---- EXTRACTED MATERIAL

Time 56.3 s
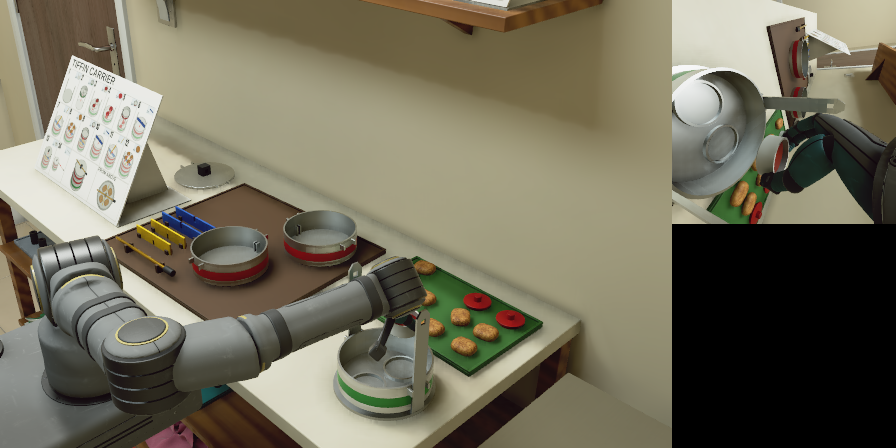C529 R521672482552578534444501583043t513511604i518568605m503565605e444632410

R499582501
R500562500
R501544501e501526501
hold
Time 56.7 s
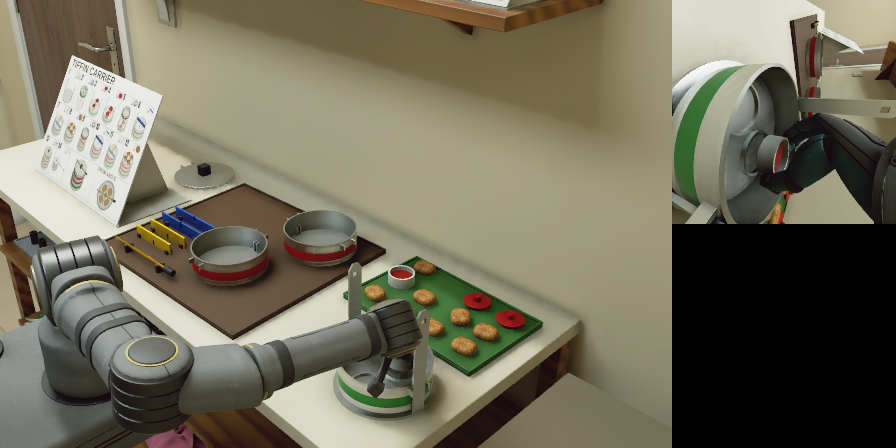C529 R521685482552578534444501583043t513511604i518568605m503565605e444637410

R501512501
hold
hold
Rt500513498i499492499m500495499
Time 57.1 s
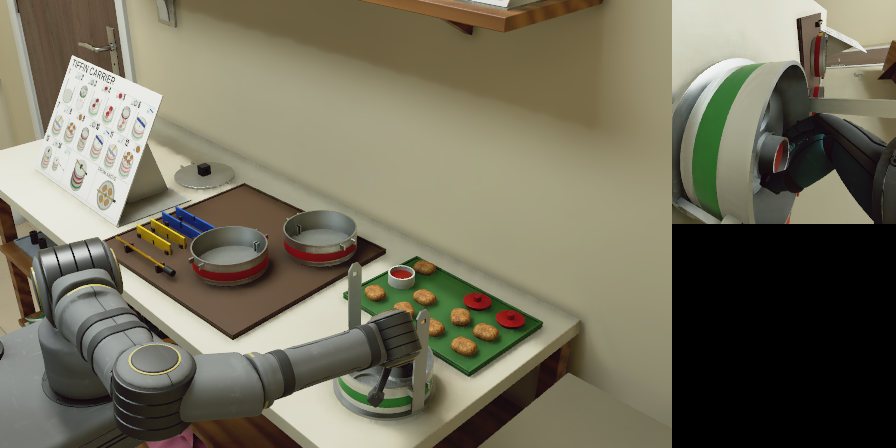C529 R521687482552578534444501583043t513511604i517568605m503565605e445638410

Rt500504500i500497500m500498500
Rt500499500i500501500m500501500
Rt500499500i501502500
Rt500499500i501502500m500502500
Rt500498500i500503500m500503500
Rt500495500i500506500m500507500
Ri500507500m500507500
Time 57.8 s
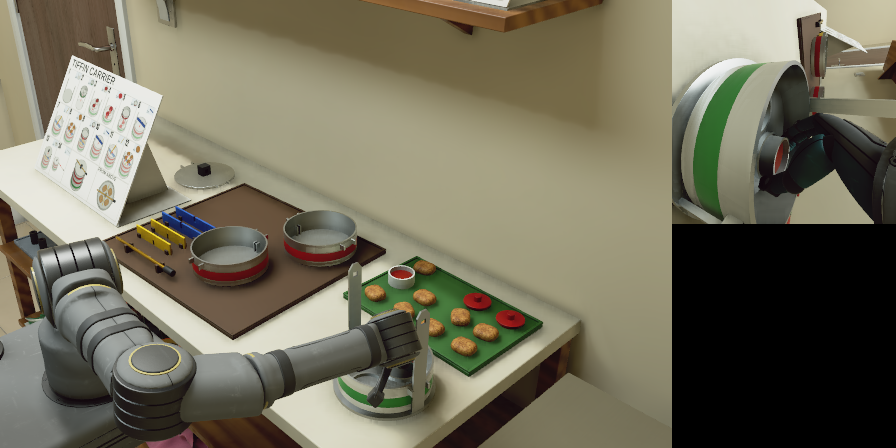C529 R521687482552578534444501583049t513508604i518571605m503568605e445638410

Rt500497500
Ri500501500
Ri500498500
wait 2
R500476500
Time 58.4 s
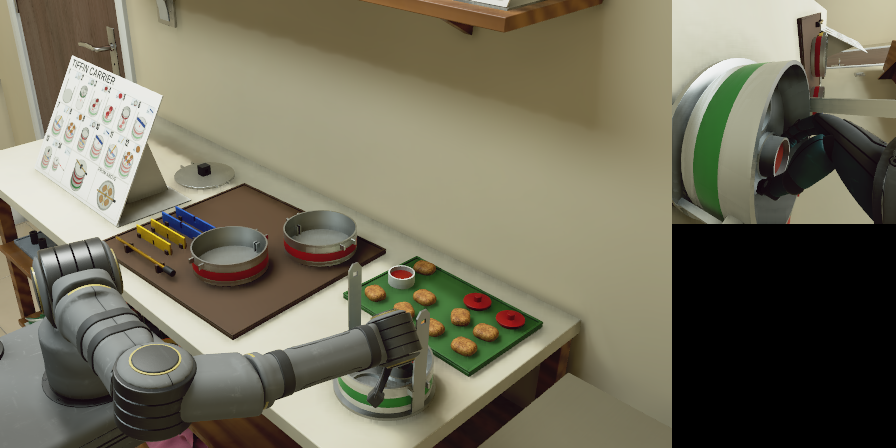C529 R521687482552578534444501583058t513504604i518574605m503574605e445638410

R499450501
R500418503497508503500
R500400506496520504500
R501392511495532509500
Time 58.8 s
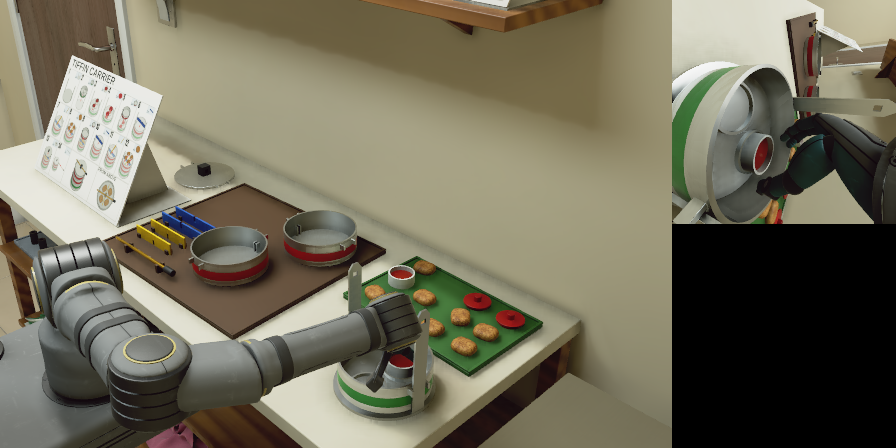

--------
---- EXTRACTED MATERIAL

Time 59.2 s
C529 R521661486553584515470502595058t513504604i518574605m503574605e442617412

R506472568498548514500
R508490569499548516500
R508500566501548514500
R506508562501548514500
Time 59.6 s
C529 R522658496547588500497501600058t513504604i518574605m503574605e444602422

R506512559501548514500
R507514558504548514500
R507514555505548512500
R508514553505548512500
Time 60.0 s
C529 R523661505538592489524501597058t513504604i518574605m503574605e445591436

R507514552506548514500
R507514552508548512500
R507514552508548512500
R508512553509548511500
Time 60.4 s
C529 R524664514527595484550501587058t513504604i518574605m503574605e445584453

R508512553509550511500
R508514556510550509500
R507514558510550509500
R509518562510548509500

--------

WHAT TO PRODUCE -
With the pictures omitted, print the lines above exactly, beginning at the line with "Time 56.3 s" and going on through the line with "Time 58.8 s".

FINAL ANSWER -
Time 56.3 s
C529 R521672482552578534444501583043t513511604i518568605m503565605e444632410

R499582501
R500562500
R501544501e501526501
hold
Time 56.7 s
C529 R521685482552578534444501583043t513511604i518568605m503565605e444637410

R501512501
hold
hold
Rt500513498i499492499m500495499
Time 57.1 s
C529 R521687482552578534444501583043t513511604i517568605m503565605e445638410

Rt500504500i500497500m500498500
Rt500499500i500501500m500501500
Rt500499500i501502500
Rt500499500i501502500m500502500
Rt500498500i500503500m500503500
Rt500495500i500506500m500507500
Ri500507500m500507500
Time 57.8 s
C529 R521687482552578534444501583049t513508604i518571605m503568605e445638410

Rt500497500
Ri500501500
Ri500498500
wait 2
R500476500
Time 58.4 s
C529 R521687482552578534444501583058t513504604i518574605m503574605e445638410

R499450501
R500418503497508503500
R500400506496520504500
R501392511495532509500
Time 58.8 s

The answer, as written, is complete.